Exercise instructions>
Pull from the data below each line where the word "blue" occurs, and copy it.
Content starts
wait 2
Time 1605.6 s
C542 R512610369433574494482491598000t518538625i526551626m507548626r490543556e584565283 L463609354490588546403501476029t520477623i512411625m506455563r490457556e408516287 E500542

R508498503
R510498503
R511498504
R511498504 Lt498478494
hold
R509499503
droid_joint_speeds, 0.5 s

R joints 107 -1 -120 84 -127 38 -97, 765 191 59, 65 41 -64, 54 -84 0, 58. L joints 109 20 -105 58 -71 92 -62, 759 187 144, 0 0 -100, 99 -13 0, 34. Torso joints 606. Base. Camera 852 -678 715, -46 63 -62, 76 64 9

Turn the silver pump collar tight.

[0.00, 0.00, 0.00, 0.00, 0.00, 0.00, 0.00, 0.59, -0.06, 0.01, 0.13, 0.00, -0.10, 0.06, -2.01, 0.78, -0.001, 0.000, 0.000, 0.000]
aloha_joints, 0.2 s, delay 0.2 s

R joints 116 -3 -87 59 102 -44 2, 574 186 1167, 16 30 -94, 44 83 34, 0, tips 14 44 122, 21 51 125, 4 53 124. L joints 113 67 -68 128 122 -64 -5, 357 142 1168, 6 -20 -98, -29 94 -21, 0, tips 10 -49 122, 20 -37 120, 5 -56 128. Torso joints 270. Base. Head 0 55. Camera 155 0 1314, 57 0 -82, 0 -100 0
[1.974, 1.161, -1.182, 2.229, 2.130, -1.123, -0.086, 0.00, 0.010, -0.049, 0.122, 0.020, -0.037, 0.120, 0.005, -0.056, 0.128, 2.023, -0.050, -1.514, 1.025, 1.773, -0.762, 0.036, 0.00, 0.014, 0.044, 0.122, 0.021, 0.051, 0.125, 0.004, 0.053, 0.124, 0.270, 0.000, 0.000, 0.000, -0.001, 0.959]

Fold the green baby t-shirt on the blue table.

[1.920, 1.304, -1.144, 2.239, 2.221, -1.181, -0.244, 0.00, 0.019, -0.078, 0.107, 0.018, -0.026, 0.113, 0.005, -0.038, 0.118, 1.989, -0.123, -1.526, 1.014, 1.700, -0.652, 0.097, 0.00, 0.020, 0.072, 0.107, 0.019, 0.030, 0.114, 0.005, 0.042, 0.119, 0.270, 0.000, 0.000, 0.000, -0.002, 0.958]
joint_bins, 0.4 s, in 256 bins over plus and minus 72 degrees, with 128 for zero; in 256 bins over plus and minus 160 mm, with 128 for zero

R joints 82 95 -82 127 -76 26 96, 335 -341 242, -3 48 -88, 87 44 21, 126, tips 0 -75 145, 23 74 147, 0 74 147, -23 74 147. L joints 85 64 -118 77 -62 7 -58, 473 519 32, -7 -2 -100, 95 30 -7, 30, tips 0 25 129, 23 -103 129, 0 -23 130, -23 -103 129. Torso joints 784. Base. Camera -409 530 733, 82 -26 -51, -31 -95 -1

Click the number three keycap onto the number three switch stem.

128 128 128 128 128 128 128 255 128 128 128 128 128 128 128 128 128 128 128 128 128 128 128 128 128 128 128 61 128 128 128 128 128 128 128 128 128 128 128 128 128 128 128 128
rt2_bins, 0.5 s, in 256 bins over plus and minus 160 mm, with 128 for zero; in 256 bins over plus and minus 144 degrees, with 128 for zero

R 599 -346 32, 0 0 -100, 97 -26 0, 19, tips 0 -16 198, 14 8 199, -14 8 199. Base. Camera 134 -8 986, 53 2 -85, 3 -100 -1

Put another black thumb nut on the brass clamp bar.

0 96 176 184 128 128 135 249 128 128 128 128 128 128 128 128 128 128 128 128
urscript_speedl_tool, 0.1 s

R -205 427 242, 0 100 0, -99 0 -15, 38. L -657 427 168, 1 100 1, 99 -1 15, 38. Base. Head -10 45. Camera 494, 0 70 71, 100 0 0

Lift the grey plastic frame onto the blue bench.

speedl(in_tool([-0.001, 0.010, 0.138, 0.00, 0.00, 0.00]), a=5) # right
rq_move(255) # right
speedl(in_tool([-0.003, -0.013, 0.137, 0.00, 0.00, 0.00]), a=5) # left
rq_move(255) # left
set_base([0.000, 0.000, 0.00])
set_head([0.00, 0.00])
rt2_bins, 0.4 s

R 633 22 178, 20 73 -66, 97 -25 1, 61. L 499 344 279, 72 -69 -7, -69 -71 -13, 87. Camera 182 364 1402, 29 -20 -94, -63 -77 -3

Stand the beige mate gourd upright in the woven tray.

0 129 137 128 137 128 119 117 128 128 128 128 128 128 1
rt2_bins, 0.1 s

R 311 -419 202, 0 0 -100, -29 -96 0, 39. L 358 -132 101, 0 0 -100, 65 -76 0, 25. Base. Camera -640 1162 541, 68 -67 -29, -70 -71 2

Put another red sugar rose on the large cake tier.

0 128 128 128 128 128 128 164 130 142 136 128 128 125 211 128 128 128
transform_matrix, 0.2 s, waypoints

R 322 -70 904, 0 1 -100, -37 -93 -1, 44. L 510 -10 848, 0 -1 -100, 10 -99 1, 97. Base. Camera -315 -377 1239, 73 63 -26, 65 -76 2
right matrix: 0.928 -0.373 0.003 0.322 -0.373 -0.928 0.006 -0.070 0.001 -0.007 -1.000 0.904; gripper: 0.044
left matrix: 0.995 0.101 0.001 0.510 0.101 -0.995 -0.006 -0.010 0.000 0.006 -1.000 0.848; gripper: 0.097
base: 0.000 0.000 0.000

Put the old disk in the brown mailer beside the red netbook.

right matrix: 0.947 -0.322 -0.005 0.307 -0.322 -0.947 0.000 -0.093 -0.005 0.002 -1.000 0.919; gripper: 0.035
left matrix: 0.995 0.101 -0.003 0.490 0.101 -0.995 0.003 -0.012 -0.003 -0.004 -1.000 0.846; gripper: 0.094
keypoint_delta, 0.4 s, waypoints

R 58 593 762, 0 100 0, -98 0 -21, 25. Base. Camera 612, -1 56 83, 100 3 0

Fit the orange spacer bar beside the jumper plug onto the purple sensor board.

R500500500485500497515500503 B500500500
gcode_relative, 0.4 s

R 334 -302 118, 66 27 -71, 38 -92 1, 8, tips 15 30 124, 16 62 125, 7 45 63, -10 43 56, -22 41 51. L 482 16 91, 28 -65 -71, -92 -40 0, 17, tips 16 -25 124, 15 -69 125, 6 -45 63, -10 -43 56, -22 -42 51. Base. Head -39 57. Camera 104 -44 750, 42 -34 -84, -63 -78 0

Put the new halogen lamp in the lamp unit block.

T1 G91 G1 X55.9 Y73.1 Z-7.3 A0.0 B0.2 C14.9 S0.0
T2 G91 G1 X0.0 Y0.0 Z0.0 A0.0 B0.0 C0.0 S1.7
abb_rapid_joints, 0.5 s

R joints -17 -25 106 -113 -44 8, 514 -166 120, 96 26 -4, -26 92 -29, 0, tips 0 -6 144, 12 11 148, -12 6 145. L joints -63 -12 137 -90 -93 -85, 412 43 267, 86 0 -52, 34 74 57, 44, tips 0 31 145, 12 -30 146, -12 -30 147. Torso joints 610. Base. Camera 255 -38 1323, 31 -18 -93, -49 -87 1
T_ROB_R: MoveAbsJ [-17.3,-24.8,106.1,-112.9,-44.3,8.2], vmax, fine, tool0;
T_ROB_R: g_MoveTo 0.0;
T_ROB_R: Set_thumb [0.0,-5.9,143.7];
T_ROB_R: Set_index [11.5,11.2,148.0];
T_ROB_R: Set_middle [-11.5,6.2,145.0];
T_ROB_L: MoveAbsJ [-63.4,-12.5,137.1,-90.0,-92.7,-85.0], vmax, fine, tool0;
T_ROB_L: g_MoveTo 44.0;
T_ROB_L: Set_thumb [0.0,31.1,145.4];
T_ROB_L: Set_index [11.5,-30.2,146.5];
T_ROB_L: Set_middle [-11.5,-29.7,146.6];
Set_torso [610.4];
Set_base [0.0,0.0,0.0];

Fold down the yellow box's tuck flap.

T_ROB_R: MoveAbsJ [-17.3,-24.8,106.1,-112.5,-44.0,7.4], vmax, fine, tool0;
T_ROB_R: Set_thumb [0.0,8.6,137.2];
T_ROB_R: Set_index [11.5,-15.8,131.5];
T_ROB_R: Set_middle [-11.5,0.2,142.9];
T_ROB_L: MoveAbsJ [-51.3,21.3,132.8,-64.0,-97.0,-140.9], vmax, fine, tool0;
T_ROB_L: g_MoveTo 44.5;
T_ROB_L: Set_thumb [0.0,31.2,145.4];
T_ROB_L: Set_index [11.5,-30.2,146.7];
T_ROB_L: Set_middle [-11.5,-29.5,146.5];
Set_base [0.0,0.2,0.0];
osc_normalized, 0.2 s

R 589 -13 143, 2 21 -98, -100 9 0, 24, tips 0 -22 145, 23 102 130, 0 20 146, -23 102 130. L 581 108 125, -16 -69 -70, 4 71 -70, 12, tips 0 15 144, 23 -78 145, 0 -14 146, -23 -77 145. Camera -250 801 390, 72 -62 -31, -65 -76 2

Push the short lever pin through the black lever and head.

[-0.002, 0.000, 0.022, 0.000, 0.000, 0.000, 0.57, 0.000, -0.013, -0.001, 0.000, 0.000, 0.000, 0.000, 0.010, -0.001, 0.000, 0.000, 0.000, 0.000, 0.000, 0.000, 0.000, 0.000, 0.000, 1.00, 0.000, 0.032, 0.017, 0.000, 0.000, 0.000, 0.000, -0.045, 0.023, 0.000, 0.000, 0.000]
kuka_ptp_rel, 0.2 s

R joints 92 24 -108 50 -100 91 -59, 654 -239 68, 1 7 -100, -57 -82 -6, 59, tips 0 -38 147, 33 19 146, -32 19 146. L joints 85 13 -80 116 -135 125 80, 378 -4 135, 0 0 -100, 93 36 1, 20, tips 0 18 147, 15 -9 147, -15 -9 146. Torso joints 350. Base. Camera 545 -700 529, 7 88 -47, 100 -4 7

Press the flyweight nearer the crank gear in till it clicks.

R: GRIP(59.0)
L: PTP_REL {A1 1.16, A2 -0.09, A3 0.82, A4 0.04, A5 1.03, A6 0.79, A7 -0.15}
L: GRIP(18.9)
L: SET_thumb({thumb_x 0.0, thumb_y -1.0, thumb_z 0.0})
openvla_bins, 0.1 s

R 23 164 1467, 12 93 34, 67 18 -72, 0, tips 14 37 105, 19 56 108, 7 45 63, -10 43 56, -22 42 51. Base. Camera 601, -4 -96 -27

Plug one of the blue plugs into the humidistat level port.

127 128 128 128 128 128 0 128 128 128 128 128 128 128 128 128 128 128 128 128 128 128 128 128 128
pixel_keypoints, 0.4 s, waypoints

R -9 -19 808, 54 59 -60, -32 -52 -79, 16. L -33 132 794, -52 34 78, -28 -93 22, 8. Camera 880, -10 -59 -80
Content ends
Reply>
Fold the green baby t-shirt on the blue table.
Lift the grey plastic frame onto the blue bench.
Plug one of the blue plugs into the humidistat level port.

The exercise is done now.